You can be trusted, of course."

  The last without a glimmer of uncertainty. I could be trusted how? To lie to the cops? To keep rich people’s secrets and carry their bags? To do what I was told, provided the price was right? No harm in letting Jackie Tyrrell believe I was corruptible. As long as she told me all she had to tell.

  "Of course," I said.

  She gave me directions, I shut up my house and stepped out into the night.

  In the car, the first thing I noticed was the smell: French tobacco, Gauloises, or Gitanes, mixed with a lemony aftershave. It seemed to me that I had smelt that combination before. I could always have asked Leo Halligan, but since he held the point of a blade at the back of my neck, I decided now was neither the time nor the place. I looked in the rearview mirror. Leo Halligan, rail thin in a motorcycle jacket and black shirt with dark hair gelled into something not unlike a DA, his dark eyes glittering in a chalk-white face, silver sleeper earrings in both ears, cheekbones like polished knives, thin lips drawn in the mockery of a smile. Tommy had warned me he was coming, but I hadn’t paid enough attention.

  "Hello Leo," I said.

  "Hello Ed," he said. "No sudden moves now."
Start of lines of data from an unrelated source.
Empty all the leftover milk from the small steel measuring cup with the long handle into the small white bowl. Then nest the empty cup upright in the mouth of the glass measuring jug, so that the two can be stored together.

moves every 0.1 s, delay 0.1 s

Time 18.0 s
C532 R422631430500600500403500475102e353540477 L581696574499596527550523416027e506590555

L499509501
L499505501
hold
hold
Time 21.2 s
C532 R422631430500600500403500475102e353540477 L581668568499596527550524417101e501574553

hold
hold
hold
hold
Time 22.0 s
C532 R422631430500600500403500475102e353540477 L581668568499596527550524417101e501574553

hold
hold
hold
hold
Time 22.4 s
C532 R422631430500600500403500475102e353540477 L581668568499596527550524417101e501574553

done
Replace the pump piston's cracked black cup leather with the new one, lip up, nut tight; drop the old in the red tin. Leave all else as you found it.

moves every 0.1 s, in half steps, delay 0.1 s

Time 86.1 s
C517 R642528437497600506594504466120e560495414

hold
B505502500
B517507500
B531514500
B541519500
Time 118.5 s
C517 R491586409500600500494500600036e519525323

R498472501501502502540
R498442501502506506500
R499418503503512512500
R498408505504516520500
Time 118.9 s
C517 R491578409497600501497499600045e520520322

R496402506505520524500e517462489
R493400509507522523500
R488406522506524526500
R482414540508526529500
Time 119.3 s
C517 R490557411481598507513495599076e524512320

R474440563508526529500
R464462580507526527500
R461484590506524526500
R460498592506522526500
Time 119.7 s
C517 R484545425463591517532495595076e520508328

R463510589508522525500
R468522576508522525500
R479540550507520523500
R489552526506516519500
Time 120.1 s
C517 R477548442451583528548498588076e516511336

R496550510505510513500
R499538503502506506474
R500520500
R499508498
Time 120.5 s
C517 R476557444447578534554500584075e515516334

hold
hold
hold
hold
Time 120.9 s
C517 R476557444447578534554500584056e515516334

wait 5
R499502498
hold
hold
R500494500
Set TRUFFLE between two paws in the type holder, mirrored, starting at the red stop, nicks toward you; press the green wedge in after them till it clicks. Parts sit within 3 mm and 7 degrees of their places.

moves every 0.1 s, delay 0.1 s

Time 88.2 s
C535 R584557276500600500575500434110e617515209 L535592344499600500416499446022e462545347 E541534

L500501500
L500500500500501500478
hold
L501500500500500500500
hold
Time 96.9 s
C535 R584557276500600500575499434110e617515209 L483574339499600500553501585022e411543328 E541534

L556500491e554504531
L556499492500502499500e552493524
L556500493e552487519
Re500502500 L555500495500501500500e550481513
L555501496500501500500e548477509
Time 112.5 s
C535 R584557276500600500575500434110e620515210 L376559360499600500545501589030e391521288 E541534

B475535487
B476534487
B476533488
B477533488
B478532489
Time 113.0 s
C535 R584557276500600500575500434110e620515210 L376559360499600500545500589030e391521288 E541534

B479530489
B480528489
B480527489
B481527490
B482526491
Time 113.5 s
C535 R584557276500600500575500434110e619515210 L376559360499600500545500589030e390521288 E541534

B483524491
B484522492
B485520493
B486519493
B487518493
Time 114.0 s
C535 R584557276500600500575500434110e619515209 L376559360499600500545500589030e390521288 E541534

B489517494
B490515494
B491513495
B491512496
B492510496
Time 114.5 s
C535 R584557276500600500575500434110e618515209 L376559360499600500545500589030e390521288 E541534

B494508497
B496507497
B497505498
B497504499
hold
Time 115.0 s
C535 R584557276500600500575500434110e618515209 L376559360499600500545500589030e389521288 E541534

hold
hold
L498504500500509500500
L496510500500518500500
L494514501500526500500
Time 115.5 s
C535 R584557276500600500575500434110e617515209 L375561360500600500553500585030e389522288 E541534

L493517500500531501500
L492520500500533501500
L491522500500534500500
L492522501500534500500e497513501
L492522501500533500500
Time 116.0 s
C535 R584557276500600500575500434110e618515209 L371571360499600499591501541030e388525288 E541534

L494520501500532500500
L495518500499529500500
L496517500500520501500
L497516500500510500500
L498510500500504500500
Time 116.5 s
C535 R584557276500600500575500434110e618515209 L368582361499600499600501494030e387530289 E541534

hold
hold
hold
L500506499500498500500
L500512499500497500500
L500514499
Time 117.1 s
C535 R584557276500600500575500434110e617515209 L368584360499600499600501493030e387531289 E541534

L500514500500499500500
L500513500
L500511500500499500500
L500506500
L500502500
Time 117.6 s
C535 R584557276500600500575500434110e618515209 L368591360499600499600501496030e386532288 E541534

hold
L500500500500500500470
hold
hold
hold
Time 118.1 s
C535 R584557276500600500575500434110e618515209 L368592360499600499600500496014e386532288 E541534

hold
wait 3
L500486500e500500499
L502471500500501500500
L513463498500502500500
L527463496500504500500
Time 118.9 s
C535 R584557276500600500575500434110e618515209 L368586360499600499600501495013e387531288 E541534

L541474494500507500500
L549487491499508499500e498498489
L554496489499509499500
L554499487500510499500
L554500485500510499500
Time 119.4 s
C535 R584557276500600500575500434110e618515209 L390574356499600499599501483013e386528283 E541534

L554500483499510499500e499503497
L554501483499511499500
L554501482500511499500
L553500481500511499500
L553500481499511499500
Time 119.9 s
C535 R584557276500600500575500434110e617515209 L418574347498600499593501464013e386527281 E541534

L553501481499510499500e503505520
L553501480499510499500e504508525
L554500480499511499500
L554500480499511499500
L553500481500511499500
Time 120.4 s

  He pressed the blade sharply against my neck until the skin broke. There was a little pain and then the unpleasant sensation of blood leaking down my collar.

  "Just to show you I’m not fucking around, yeah?" he said. His voice was not exactly camp, but it had a bored, eye-rolling drawl to it, as if he was exhausted dealing with the endless supply of fools and imbeciles sent to annoy him.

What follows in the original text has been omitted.